The final type of attack we will discuss is DDoS which stands for Dynamic Denial of Service. This is where the attacker floods the server with requests which overwhelms the systems and prevents legitimate requests from being fulfilled. There are lots of workaround for this problem, which we will discuss in the next section.

So the conclusion then. The below table shows each of the attacks we described above and looks to the most suitable solutions.

Attack Type

Solution

Phishing

  • User training
  • Security policy
  • SAR Policy
  • Information Sharing Policy
  • Technical solution (e.g. spam filters)

Vishing 

  • User training
  • Security policy
  • SAR Policy
  • Information Sharing Policy
  • Technical solution (e.g. blacklisting numbers)

Baiting 

  • User training 
  • Security policy

Tailgating 

  • User training 
  • Security policy

SQL Injection

  • User training 
  • Security policy

Hacking

  • User training 
  • Security policy
  • Technical solution

DDos

  • Technical Solution

The above table really shows the problem here. Of course, we need the appropriate technical solutions to manage our data, but people really are the problem in every business. We’ve already discussed that they are the root cause of most data breaches and hence, we need to make sure our policies and procedures are absolutely bulletproof in addition to good technical solutions.

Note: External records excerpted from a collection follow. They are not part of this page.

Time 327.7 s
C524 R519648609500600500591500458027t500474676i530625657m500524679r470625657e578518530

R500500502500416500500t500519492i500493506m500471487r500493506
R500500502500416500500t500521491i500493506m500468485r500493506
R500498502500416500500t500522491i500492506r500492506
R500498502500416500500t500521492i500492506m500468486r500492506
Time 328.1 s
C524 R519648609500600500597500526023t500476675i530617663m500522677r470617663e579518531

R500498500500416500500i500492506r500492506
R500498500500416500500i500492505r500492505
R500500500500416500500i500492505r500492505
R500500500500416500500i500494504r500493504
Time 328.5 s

For Phishing and Vishing, we can put technical solutions in place but it’s likely that some messages or calls will slip through the cracks. The employees must therefore be trained to identify those mails that we would consider to be phishing; they must know how to keep themselves safe (security policy), they then also need to know what they can share and with who (SAR and Information Sharing Policy), incase they are fooled by the email and share the wrong information.

Baiting really just requires the workforce to agree to the security policy and undergo the associated training to make sure that they’re not tempted to put that USB stick into their machine.

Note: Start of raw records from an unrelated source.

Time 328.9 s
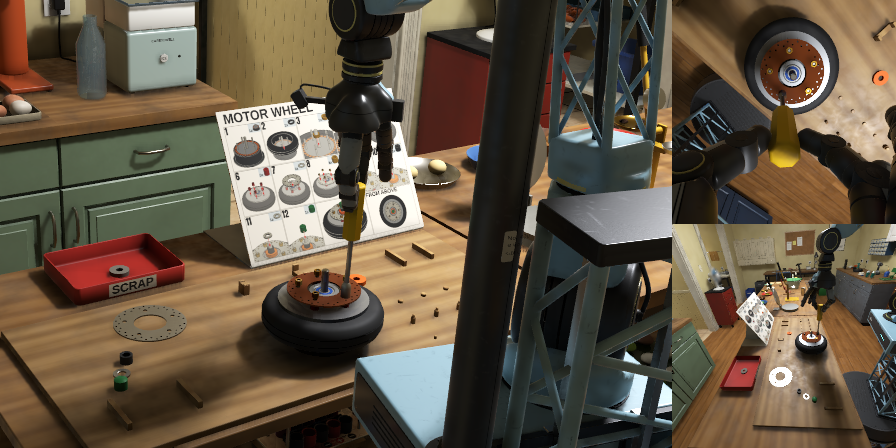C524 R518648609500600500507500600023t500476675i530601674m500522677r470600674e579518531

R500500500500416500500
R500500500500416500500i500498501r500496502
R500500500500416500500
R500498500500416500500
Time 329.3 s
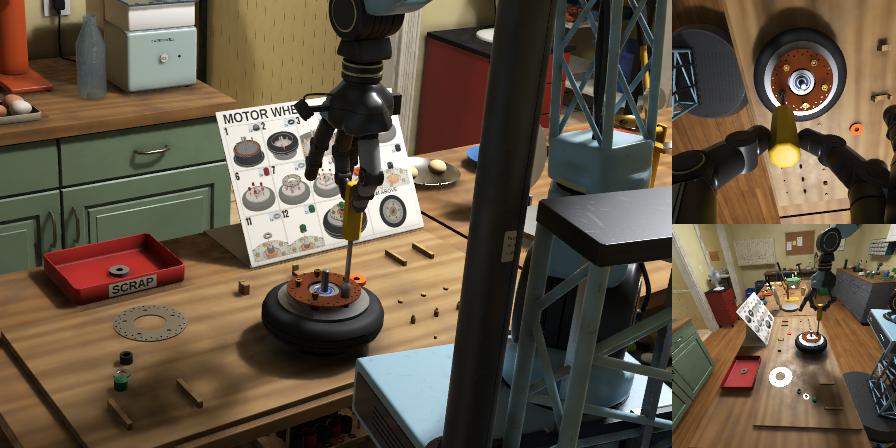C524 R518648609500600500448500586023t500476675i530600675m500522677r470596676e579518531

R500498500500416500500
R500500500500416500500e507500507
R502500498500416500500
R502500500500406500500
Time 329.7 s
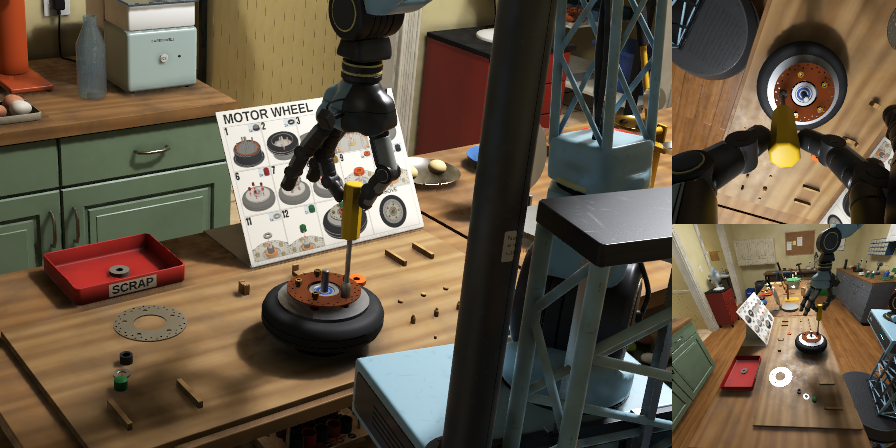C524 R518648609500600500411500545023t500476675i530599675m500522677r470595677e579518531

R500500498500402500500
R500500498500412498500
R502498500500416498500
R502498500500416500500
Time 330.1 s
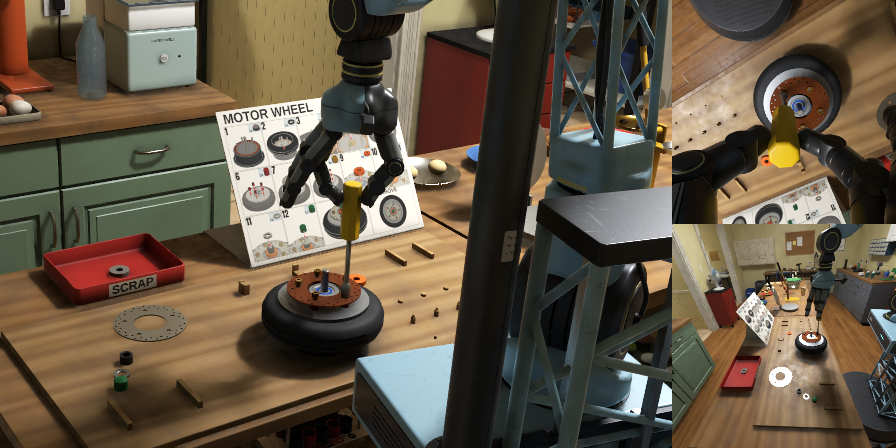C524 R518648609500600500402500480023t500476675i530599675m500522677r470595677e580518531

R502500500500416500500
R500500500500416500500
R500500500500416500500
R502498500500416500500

Tailgating needs the workforce to be trained to identify tailgating and they need to act to stop it before any harm is caused.

When we think about hacking, we need to train the users in-line with the security policy to make sure that they keep all their software up to date. This removes the risk of bugs and hence removes potential vulnerabilities in the software.

Finally, DDos requires a technical solution to deal with the flood of requests.